En effet, pendant l’adolescence, le big bang hormonal fait que les ados ont plus besoin de sommeil, et de manière décalés. Ils se couchent plus tard et se lèvent par conséquent plus tard.
Ce n’est pas, comme nous avons tendance à le percevoir, une rebellion contre les rythmes des adultes ou comme de la fainéantise assumée, mais en réalité, liée à leur sécrétion de mélatonine, l’hormone qui se déclenche en l’absence de lumière, et qui permet l’endormissement. On remarque chez les adolescents que cette hormone se déclenche plus tardivement, ce qui retarde leur endormissement (selon de nombreuses recherches américaines, notamment celles de Mary Carskadon, chercheuse à l’université de Brown, et directrice du Laboratoire du Sommeil et de Chronobiologie du Bradley Hospital). ! !
Dès lors, les rythmes scolaires du secondaire (collège-lycée) ne correspondent pas au rythme biologique des élèves. En tant qu’enseignant du secondaire, je le constate tous les jours : les élèves arrivent à 8h30 encore endormis, et sont complètement épuisés à la fin de la journée, ce qui fait que la dernière heure de cours est en général beaucoup moins efficace qu’elle ne le serait si elle était située à une autre heure de la journée. Et chaque année, je vois de très nombreux élèves en difficultés, voire décrocher, parce que les rythmes scolaires ne leur conviennent pas. En réalité, nous nous épuisons, élèves et enseignants, pendant 6 à 8 semaines, pour profiter de 2 semaines de vacances qui ne suffisent en général pas à récupérer l’énergie dépensée. Nous faisons un sprint, quand nous devrions faire un marathon.! !

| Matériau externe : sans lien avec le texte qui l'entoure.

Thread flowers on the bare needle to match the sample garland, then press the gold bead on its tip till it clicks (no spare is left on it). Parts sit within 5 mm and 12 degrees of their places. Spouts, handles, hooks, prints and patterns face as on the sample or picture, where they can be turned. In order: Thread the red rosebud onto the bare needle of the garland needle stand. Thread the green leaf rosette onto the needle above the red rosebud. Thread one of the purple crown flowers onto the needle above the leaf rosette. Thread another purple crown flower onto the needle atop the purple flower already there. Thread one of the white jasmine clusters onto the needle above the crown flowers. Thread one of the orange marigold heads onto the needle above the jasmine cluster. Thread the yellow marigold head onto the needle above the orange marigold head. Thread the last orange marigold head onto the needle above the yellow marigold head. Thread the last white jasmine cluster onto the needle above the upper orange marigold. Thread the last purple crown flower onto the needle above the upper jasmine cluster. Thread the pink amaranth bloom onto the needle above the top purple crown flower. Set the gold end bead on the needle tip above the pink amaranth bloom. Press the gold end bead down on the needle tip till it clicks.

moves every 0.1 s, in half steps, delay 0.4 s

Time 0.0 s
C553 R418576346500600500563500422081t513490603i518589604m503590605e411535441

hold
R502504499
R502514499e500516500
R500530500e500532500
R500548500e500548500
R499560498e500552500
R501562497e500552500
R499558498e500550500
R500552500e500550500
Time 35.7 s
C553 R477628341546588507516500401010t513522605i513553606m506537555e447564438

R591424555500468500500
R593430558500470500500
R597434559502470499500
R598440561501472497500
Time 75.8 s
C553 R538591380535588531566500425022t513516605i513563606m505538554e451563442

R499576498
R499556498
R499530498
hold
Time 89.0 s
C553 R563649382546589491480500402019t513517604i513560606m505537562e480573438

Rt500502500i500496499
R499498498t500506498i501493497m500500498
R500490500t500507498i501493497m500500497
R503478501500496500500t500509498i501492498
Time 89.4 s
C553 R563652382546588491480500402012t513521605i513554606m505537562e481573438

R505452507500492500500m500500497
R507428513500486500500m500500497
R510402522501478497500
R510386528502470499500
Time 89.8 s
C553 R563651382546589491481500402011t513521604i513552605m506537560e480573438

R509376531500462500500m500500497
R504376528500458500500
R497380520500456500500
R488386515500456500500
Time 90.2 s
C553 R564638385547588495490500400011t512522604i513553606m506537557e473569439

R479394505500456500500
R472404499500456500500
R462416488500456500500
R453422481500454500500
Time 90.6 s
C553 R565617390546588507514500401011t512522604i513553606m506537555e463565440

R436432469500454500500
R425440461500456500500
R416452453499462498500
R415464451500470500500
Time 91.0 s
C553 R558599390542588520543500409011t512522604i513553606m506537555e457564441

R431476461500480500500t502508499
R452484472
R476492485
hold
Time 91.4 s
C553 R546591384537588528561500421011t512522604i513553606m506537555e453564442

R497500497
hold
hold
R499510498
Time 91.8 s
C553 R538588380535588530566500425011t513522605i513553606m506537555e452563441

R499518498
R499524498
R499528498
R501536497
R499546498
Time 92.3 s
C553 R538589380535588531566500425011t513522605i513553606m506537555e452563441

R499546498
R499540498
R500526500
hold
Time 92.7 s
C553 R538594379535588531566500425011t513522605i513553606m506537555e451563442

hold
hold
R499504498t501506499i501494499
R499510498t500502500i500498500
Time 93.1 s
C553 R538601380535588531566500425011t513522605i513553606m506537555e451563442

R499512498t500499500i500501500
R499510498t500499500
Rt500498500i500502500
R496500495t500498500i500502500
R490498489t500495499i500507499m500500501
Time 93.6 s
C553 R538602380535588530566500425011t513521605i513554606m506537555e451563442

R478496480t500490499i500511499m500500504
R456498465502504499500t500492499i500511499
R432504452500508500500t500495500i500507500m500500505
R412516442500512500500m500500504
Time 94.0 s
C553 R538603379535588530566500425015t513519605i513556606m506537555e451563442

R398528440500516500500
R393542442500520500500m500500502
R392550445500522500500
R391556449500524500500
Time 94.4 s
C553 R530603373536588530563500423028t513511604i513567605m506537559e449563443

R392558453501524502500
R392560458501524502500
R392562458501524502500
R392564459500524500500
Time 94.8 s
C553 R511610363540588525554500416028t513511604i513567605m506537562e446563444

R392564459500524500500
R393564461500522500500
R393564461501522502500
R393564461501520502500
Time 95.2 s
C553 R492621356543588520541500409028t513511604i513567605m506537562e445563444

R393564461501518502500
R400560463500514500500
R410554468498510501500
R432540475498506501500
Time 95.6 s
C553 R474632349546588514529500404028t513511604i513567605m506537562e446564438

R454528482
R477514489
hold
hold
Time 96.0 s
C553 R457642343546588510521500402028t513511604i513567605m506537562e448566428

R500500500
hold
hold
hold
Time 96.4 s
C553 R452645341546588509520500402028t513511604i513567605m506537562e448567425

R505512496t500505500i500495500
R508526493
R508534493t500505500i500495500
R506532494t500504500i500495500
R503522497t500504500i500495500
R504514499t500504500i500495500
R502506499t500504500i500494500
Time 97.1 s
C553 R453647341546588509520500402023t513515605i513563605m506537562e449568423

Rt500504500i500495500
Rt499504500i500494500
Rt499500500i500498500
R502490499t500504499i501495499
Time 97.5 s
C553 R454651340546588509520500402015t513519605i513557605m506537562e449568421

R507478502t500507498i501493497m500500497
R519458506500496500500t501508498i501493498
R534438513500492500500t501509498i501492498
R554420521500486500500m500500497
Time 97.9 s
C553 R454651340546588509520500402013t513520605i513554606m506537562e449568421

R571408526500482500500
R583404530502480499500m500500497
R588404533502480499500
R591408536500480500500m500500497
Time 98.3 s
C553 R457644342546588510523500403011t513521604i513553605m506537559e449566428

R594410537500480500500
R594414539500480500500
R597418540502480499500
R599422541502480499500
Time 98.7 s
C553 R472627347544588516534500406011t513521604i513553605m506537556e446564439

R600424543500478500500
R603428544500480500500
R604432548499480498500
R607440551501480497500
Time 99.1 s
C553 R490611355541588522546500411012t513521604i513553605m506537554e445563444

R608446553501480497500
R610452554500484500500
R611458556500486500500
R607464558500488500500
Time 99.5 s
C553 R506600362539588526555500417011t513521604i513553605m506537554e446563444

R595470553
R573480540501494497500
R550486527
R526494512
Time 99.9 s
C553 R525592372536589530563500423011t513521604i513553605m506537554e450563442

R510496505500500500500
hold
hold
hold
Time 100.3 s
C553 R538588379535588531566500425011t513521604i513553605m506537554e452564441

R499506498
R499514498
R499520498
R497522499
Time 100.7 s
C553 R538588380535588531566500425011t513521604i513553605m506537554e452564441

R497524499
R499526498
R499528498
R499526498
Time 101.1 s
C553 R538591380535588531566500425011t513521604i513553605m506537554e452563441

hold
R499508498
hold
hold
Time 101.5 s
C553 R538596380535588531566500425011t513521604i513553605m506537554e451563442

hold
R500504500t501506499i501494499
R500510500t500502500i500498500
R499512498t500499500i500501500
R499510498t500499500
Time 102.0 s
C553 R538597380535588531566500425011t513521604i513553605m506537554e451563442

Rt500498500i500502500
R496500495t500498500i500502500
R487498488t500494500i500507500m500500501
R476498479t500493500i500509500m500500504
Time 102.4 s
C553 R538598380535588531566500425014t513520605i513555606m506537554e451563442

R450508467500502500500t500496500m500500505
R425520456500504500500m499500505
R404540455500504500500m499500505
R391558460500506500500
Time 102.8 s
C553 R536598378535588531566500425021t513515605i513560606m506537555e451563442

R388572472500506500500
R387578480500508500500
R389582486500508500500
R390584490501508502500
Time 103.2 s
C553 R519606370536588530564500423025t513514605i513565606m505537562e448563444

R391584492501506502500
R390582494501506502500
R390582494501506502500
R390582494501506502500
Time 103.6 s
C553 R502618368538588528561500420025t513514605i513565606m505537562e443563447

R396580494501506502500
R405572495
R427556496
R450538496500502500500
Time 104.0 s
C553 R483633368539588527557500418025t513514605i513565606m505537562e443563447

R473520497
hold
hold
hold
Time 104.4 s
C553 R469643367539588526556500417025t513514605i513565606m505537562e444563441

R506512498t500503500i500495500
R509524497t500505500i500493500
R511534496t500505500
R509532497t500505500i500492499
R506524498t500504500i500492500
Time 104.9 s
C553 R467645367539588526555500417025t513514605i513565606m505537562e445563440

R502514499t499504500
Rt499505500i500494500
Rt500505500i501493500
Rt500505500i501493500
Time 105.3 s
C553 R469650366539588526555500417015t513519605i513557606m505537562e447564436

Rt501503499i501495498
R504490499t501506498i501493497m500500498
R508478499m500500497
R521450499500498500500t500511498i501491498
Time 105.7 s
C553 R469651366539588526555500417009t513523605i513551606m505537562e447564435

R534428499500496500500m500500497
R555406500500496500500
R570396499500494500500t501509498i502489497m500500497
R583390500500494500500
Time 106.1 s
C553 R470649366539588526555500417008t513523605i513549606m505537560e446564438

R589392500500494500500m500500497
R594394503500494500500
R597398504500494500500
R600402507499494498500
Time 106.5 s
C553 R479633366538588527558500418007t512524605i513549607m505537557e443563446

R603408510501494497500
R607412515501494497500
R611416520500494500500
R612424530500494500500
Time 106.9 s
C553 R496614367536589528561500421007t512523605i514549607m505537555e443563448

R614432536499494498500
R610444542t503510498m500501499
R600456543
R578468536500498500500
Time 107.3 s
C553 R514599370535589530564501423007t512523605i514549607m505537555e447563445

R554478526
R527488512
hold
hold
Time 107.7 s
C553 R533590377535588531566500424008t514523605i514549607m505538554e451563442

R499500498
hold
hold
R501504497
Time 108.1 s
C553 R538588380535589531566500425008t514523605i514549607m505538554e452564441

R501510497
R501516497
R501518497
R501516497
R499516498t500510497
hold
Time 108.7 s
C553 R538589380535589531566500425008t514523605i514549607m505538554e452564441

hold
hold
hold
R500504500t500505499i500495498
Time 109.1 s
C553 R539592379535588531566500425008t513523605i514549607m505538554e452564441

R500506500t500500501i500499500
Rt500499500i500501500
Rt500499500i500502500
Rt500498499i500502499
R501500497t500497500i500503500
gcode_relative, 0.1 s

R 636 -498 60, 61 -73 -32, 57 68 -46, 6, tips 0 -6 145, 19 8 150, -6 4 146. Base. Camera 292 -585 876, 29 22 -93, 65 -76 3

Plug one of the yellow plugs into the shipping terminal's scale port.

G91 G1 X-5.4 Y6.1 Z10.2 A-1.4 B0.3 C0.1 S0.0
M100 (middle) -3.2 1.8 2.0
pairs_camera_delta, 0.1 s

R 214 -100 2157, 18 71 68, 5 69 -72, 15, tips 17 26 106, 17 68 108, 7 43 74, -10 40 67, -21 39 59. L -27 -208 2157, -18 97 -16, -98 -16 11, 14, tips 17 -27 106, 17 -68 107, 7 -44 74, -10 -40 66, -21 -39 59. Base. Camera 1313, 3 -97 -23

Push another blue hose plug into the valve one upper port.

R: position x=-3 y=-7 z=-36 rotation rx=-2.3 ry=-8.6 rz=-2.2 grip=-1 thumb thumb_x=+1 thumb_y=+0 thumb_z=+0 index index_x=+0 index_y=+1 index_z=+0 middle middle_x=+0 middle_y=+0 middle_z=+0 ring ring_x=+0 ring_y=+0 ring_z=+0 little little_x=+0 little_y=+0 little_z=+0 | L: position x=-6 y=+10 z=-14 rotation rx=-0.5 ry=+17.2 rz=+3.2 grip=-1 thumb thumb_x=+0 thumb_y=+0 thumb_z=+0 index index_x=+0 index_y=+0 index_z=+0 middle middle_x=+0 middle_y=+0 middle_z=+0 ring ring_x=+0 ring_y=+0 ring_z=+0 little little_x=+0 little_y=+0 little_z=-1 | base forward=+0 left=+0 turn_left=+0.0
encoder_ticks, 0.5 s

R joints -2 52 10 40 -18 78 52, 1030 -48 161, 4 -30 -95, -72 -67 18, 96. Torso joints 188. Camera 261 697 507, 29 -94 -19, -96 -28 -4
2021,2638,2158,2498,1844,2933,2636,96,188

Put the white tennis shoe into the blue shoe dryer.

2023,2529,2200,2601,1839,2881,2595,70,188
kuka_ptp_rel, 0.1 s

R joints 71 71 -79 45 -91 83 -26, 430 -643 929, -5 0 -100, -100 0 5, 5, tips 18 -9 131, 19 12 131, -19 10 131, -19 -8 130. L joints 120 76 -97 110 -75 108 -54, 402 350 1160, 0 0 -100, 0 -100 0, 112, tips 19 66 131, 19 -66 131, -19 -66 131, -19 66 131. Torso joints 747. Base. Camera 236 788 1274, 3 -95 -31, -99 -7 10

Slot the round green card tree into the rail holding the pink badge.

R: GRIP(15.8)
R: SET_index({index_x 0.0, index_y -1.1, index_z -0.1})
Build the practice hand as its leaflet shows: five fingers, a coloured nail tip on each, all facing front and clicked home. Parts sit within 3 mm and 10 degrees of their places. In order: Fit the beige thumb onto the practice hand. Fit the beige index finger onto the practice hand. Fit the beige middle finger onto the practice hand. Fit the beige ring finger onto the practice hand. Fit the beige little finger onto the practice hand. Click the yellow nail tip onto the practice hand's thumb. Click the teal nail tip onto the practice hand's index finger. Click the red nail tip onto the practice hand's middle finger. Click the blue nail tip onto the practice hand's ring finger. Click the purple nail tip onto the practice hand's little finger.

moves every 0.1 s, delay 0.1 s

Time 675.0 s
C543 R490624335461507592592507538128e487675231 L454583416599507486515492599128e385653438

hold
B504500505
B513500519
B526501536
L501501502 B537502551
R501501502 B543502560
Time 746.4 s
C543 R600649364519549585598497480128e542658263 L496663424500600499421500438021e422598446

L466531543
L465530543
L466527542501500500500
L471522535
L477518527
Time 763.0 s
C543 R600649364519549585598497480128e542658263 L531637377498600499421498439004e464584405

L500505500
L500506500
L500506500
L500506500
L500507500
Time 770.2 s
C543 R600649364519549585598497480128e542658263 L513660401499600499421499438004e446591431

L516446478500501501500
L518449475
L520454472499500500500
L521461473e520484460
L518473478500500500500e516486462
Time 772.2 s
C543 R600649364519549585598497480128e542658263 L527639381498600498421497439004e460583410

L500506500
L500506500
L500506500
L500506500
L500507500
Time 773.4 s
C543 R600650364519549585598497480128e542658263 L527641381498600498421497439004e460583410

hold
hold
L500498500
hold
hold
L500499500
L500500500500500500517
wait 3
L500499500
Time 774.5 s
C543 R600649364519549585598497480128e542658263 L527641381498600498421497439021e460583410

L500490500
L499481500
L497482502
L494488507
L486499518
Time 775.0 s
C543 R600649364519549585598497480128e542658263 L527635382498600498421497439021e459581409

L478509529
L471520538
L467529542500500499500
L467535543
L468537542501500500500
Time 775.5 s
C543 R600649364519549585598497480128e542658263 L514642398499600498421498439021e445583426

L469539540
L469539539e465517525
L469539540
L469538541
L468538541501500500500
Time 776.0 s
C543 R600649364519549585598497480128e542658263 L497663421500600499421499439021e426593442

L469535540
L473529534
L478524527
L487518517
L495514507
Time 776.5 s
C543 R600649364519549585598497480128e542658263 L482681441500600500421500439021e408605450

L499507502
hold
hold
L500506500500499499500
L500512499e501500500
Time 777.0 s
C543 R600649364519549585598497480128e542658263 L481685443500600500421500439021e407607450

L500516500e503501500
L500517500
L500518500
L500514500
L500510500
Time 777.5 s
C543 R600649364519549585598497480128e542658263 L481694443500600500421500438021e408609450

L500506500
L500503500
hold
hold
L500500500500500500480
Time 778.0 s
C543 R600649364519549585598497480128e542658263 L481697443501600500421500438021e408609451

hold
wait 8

Il faut opérer un changement dans ces rythmes scolaires. Certains de nos élèves viennent de très loin, et doivent parfois effectuer une heure, une heure et demie de trajet pour arriver à l’heure à 8h30. Certains doivent donc se lever vers 6h pour pouvoir arriver à temps. Il faut donc supprimer cette première heure, de 8h30 à 9h30. Deux solutions s’offrent alors pour compenser le temps scolaire. La plus pratique : décaler cette heure de 17h30 à 18h30. Les élèves seront moins fatigués à la fin de la journée, car leur cycle de sommeil n’aura pas été interrompu dans sa phase la plus récupératrice. Cependant, on n’allège pas la journée. L’autre solution serait de rogner sur les vacances scolaires d’été. Il y a de la marge sur 2 mois, ôter 2 semaines n’est pas inconcevable, d’autant que les deux mois constituent une durée minimale, quand certaines classes qui n’ont pas d’examens se retrouvent en vacances bien souvent début juin. Cette solution pose néanmoins deux problèmes : d’une part, l’organisation et la correction de ces examens, et d’autre part, nous ferions tomber le tabou que sont les deux mois de vacances d’été, et nous exposerions à une contestation sans doute forte de la part des syndicats lycéens. ! !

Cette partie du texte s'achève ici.